Little is known about the last years of Wu Li's life; apparently he was so occupied with his religious duties that he lost touch with many of his friends. There is a story, told by Chang Kêng (see under Ch'ên Shu), that Wu offended Wang Hui by refusing to return a painting he had borrowed from him. But certain poems and paintings prove this story to be false, showing, on the contrary, that the two artists, who were born in the same year and who died about a hundred days apart, were always devoted friends. Equally unfounded is the assertion that Wu Li learned Western methods of painting which he applied to his work. None of his paintings show a Western influence.

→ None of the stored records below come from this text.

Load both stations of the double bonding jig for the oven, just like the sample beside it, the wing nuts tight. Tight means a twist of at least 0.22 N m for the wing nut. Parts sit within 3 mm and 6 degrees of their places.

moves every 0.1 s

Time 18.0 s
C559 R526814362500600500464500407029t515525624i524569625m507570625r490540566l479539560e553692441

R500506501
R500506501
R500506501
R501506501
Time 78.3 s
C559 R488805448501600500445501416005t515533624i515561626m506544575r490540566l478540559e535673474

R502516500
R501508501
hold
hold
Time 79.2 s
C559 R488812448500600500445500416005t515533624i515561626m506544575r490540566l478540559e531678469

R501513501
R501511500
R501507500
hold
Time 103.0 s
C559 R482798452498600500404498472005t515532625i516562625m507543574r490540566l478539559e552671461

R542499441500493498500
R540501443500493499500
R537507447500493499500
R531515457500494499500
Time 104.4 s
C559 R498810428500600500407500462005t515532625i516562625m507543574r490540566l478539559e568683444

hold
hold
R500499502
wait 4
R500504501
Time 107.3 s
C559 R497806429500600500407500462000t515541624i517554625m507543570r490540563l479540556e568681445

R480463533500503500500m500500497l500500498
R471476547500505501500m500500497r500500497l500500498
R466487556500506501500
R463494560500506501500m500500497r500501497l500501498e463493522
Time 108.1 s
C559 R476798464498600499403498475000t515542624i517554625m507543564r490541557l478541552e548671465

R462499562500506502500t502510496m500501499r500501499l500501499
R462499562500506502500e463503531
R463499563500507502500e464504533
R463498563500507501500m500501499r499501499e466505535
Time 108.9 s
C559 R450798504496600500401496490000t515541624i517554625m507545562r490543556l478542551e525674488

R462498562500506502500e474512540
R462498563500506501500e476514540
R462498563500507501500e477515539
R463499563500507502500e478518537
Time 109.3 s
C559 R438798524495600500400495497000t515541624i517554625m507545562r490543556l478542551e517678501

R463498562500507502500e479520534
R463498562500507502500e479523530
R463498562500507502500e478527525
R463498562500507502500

Though comparatively few of Wu Li's paintings are extant, they insure him a place among the great artists of the Ch'ing period. Forty-two photogravures of his painting and of his calligraphy appear in Variétés Sinologiques (no. 37).


[1/509/3b; 3/465/23a; 20/1/00; 26/1/32b; 27/4/4b; Ch'ên Yuan 陳垣, "In Commemoration of the Two Hundred and Fiftieth Anniversary of Wu Li" (in Chinese), in Fu-jên hsüeh-chih (see bibl. under Liu Pao-nan), vol. 5, nos. 1, 2 (1936); idem, chronological biography vol. 6, nos. 1, 2 (1937); Ku-kung chou-k'an (see bibl. under Na-yen-ch'êng), nos. 88, 144; L.T.C.L.H.M.; Pfister, Notices, pp. 395, 396; Tchang and de Prunelé, "Le Père Simon A Cunha S.J.", Variétés Sinologiques, no. 37; Moule, A.C. New China Review, vol. 3, pp. 138–139; Ch'ên Yüan, "Wu Yü-ghan" (put into English by Eugene Feifel), Monumenta Serica vol. 3 (1938) pp. 130–706.]